Doch der Parteifreund an der Kamera unterbricht: "Geht das noch'n bisschen flüssiger?" Beim zweiten Versuch donnert direkt hinter Al-Wazir ein Lastwagen durchs Bild. Beim dritten dröhnt das Mittagsläuten der Wiesbadener Marktkirche los.

Doch der grüne Spitzenmann wirkt, als könnte er noch 20 Mal neu ansetzen, ohne seine gute Laune zu verlieren. Er ist nun seit 29 Jahren Mitglied seiner Partei, seit 23 Jahren im Landtag, er hat gute und weniger gute Zeiten erlebt, aber diesmal läuft der Wahlkampf fast wie von selbst: Die politische Konkurrenz zerlegt sich auf der Berliner Bühne, von der eigenen Bundespartei kommt Rückenwind, die Umfragewerte sind sehr gut und einige Kommentatoren wähnen den 47-jährigen Wirtschafts- und Verkehrsminister der schwarz-grünen Koalition schon als nächsten Ministerpräsidenten des Landes. "Wenn's läuft, läuft's halt", sagt Al-Wazirs Kameramann und klappt nach dem fünften Aufsager-Versuch seines Chefs endlich zufrieden sein Stativ zusammen.
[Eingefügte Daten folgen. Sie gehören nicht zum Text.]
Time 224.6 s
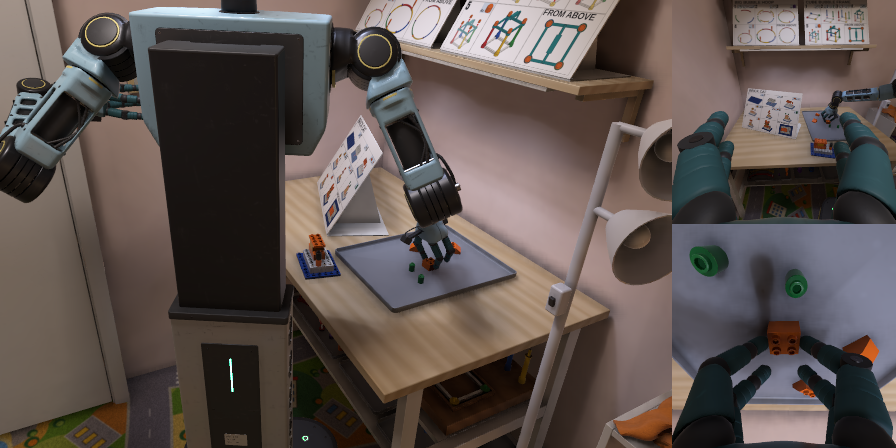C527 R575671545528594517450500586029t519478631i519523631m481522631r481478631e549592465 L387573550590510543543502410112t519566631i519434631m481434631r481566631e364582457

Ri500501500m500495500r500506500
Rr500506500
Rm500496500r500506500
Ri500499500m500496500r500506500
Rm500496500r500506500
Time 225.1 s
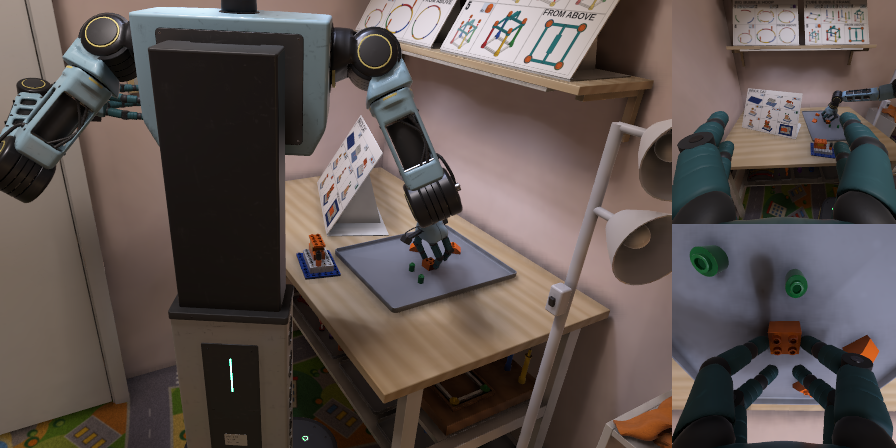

Manchmal scheinen die hessischen Grünen ihre eigene Stärke noch zu unterschätzen. Vor zwei Wochen enthüllten Al-Wazir und seine Co-Kandidatin Priska Hinz vor dem Landtag ein Großplakat für die Schlussphase des Wahlkampfs. "Tarek statt GroKo" stand drauf. Eine Warnung vor einer Kopie bundespolitischer Verhältnisse in Hessen, falls es für eine Fortsetzung von Schwarz-Grün nicht mehr reichen sollte.

Ein paar Tage später erschien eine Umfrage der Forschungsgruppe Wahlen für das ZDF, die alles auf den Kopf stellte: Die Grünen waren danach in Hessen auf 22 Prozent gestiegen, die SPD auf 20 abgerutscht und die CDU stehe bei 26. "Die Große Koalition", bemerkte ein Al-Wazir-Vertrauter, "das sind ja jetzt wir!"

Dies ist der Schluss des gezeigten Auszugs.